Realita ini berbeda sekali dengan apa yang diperoleh Andrea ketika ia menuntut ilmu di Sorbonne University, Prancis. Cerdas tidaknya seseorang tidak hanya dinilai lewat penguasaan dua bidang studi itu, akan tetapi banyak kecerdasan lainnya yang patut untuk dihargai. Tak mengherankan, di sana seorang anak dapat berkembang sesuai dengan potensi, minat dan bakatnya. Entah itu dalam bidang ekonomi, musik, matematika, sastra, dan lain-lain.
Pada kenyataannya kita tidak bisa mengingkari bahwa banyak orang-orang yang sukses bukanlah seorang juara kelas di sekolahnya. Sebagai contoh, Gede Prama, seorang motivator mantan direktur beberapa perusahaan ternama. Ia mengakui bahwa dirinya bukan seorang yang berprestasi, tapi ia berhasil menggali potensi kecerdasannya dengan menulis yang membuat ia diakui sebagai motivator level internasional sampai sekarang. Begitupun dengan Thiery Henry, pesepakbola terkenal dari Prancis. Ia menyadari bahwa dirinya bukan orang yang pintar di sekolah, tetapi ia mampu mengetahui potensinya. Alhasil, ia lebih memilih untuk memaksimalkan kecerdasannya dalam olah tubuh.

Pernyataan tersebut saya coba elaborasi dengan melihat teori kecerdasan majemuk (multiple intelligences) yang dikembangkan profesor pendidikan dari Harvard University, Howard Gardner. Dr. Gardner mengemukakan delapan kecerdasan yang mewakili potensi yang ada pada diri manusia, yaitu: (1) kecerdasan bahasa, cerdas dalam mengolah kata, (2)kecerdasan logika-matematis, cerdas dalam berhitung dan bernalar, (3) kecerdasan spasial, cerdas dalam berpikir tiga dimensi, (4) kecerdasan tubuh/kinestetik, cerdas dalam olah tubuh, (5) kecerdasan musikal, cerdas dalam bermusik, (6) kecerdasan interpersonal, cerdas dalam memahami pikiran dan perasaan orang lain, (7) kecerdasan intrapersonal, cerdas dalam menyadari kelemahan dan keunggulan diri, (8) kecerdasan naturalis, cerdas dalam memahami alam sekitar.
Kita juga dapat menambahkan satu buah kecerdasan lainnya, yaitu cerdas spiritual. Seseorang yang memiliki kecerdasan spiritual meyakini keberadaan Tuhan dalam mengatur alam semesta. Orang yang memiliki kecerdasan spiritual yang tinggi mampu merefleksikan keberadaan Tuhan dalam kehidupannya sehari-hari.

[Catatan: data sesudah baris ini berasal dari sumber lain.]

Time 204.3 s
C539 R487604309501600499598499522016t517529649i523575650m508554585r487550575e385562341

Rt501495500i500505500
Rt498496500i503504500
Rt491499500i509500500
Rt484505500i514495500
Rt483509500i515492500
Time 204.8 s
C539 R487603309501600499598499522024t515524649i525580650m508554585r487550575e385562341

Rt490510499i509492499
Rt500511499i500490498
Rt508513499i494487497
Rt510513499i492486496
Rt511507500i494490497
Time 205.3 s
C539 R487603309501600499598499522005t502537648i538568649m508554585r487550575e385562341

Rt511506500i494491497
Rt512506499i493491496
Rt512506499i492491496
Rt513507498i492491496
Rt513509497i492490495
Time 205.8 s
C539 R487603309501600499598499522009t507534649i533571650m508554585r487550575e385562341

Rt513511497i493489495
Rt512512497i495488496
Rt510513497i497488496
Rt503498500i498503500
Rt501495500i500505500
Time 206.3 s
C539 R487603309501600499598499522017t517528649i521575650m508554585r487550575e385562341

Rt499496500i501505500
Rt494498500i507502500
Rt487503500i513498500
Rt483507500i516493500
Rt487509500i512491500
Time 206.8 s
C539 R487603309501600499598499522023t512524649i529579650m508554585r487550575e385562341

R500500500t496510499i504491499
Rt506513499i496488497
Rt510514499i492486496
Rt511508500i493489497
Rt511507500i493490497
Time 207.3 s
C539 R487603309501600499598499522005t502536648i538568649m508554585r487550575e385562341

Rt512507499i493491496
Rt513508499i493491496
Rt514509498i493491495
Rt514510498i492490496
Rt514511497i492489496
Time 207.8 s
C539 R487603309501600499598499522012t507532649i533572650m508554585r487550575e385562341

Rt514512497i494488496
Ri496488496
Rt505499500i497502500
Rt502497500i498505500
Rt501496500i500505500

Sampai sekarang, kecerdasan intelektual begitu sangat dihargai, sementara kecerdasan lainnya masih dipandang sebelah mata. Kiranya kondisi ini terjadi disebabkan berbagai kendala yang dialami guru di kelas. Pertama, kurikulum sebagai patokan pelaksanaan pembelajaran, yang diterapkan bertahun-tahun lamanya, begitu menitikberatkan pada penguasaan konsep (kecerdasan intelektual). Kedua, bentuk-bentuk kecerdasan lainnya jarang dievaluasi, baik dalam ujian nasional maupun ujian sekolah. Soal-soal yang dipergunakan untuk mengevaluasi masih berkutat pada tes penguasaan konsep siswa.

Lantas, bagaimanakah peranan guru? Hendaknya guru berperan sebagai fasilitator dan motivator dalam memberikan latihan-latihan berkesinambungan yang membantu berkembangnya kecerdasan majemuk siswa. Metode bermain peran merupakan metode pembelajaran yang sesuai menjadi wahana siswa untuk meningkatkan kecerdasan majemuknya. Siswa seolah-olah berada dalam suatu situasi untuk memperoleh suatu pemahaman tentang suatu konsep. Metode ini sanggup mengubah kegiatan pembelajaran yang biasanya dianggap kaku dan monoton menjadi setting yang dinamis karena setiap siswa dalam kelompoknya diberikan kebebasan mengekspresikan kemampuan dirinya.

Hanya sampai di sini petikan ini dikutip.